What is Microsoft doing to promote software innovation among Nigerians?

In the area of innovation, Microsoft is helping its developers to come up with innovative local software that will solve basic economic challenges. We have helped developers to create local software, using the Microsoft platform and we are using our platform to showcase locally developed software. Through the process, many developers are selling their applications online, while using our Windows platform to leverage their business. Today many developers develop software from their mobile phones, using the Microsoft Windows. By the time we launch Windows 8, which is coming soon, the number of developers that will be developing and selling software from their mobile phones, will definitely increase.

How much has Microsoft invested in all these partnerships with students, teachers and NGOs?

The amount of investments is huge and runs into several millions of dollars, but what is more important to us is that Microsoft in impacting on lives of individuals, institutions, corporate organisations, and the Nigerian economy.

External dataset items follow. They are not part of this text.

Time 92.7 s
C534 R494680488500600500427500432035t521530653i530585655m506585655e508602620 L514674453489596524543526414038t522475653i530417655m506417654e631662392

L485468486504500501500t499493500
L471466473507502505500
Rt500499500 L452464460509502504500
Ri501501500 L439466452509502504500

What are some of your challenges in the course of doing business in Nigeria?

Our challenge is in software piracy, but piracy is an infringement on intellectual property right, which cuts across software, movies, books and music.

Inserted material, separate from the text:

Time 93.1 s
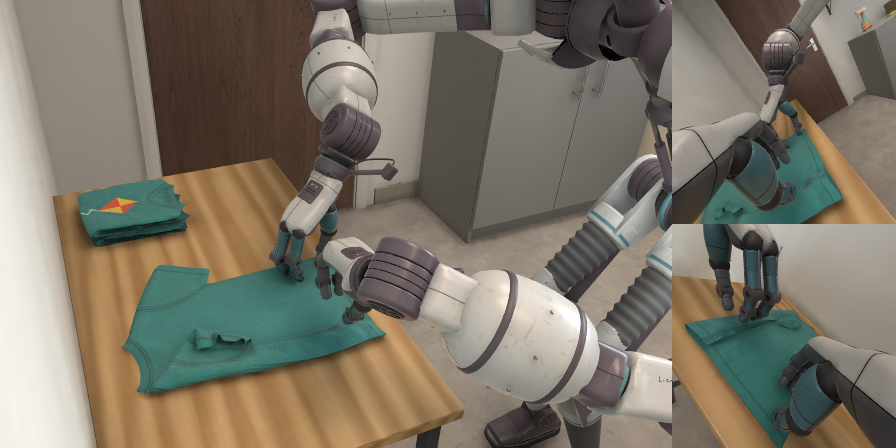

The issue of piracy is not peculiar to software alone, but there is need for government to give the Nigerian Copyright Commission (NCC), the necessary support that will enable it carryout actual enforcement plan on pirated works. Piracy is sabotage and should be discouraged.

There is also need for awareness creation to educate people on the danger and negative effect of piracy on individuals, institutions and the economy.

Biodata

As country manager, Onyeje assumes overall responsibility for Microsoft's commercial activities in Nigeria, as well as its corporate citizenship initiatives. He is also responsible for the company's business in Gambia, Ghana, Liberia and Sierra Leone.

He has over16 years of experience working in the country's growing technology sector. Prior to his appointment as general manager for Microsoft West and Central Africa, he held positions as the services manager for the company in Nigeria, as the chief information systems officer for a Nigerian bank, and also as an executive at Resourcery, one of Microsoft's largest partners in Nigeria.

Microsoft first opened offices in Nigeria in 2000 and currently has over 60 employees in its Abuja and Lagos offices. Its vision is to work with many of the largest and best known organisations in the country, to help build the local Information Technology (IT) economy and to enable its customers enhance their productivity and profitability.

Onyeje is passionate in bringing the Microsoft vision to the fore through his commitment in boosting partner engagement.